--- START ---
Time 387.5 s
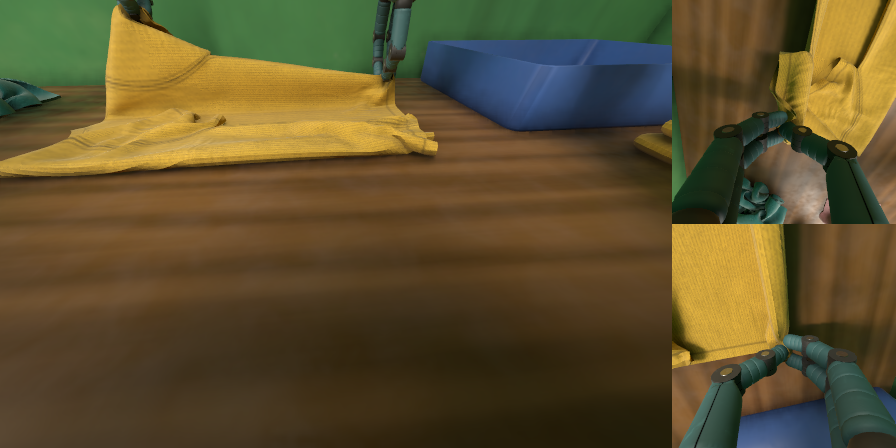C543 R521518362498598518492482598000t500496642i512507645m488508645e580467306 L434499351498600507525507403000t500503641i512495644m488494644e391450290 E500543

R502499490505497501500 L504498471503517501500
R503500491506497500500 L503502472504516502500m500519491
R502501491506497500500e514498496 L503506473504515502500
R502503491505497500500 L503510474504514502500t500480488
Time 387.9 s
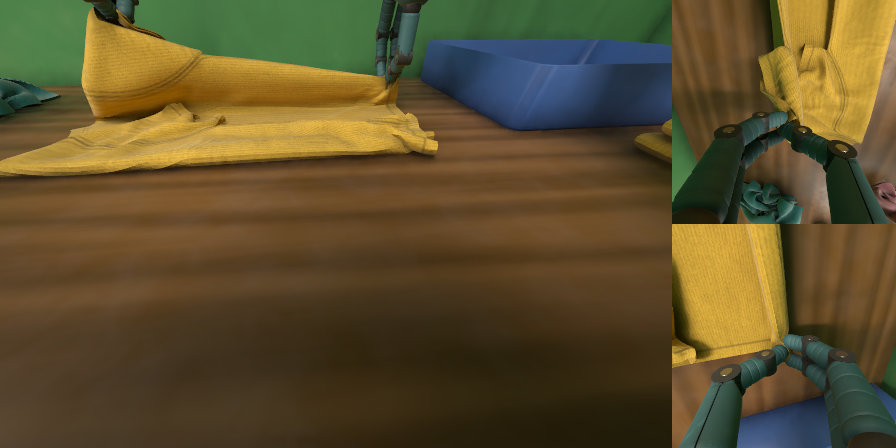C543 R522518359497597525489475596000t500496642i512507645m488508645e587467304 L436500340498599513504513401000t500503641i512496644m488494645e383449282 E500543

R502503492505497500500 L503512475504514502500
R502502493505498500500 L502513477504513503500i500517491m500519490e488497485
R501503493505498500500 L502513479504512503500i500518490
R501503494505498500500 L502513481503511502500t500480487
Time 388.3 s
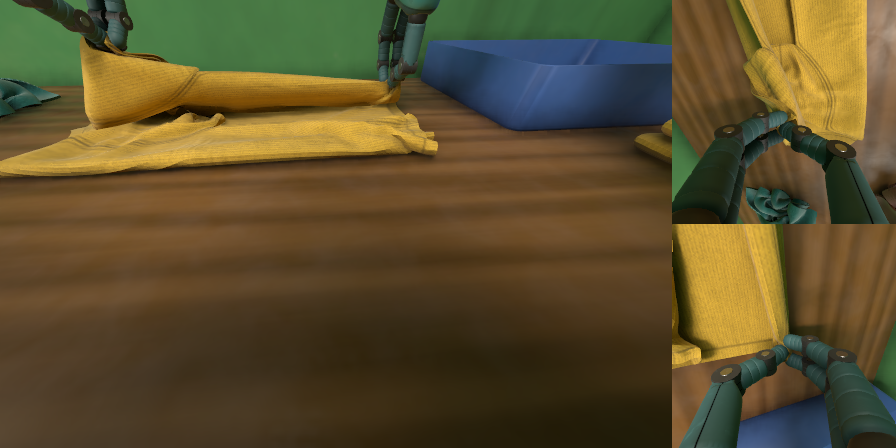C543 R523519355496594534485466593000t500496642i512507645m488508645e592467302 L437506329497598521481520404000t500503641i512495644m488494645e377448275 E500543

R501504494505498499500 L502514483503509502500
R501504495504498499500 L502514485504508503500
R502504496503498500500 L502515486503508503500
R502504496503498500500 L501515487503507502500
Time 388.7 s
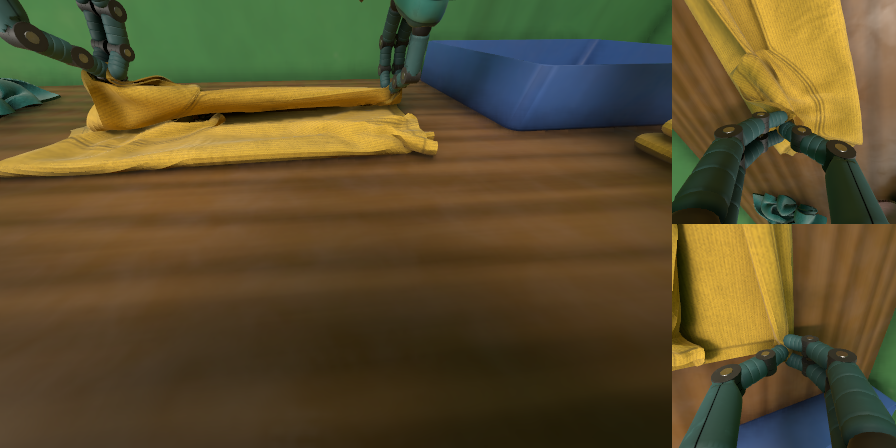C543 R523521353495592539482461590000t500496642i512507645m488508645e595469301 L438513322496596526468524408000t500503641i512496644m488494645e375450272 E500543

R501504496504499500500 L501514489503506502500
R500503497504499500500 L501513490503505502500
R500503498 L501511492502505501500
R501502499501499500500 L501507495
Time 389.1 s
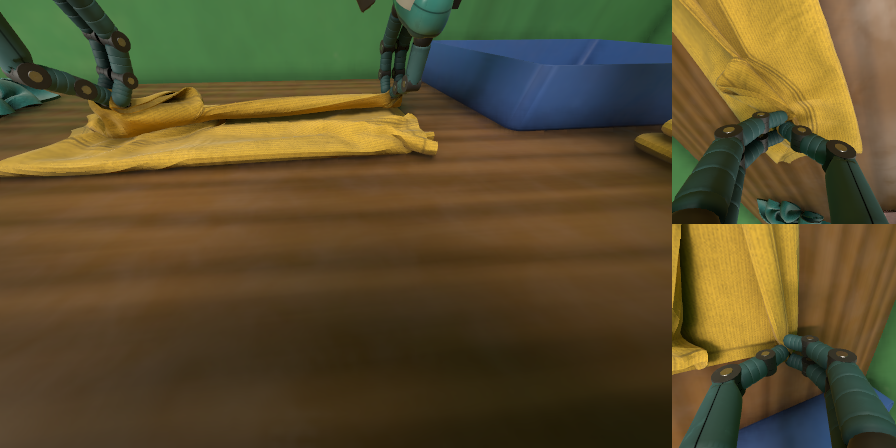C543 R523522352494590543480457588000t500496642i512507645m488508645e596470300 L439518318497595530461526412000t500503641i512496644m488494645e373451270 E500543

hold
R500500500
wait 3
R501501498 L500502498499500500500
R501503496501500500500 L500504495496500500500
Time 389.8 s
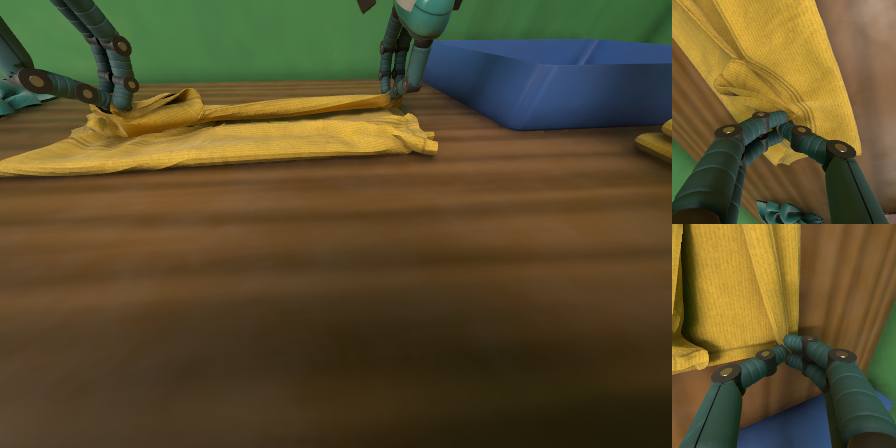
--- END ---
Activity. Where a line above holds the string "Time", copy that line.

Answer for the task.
Time 387.5 s
Time 387.9 s
Time 388.3 s
Time 388.7 s
Time 389.1 s
Time 389.8 s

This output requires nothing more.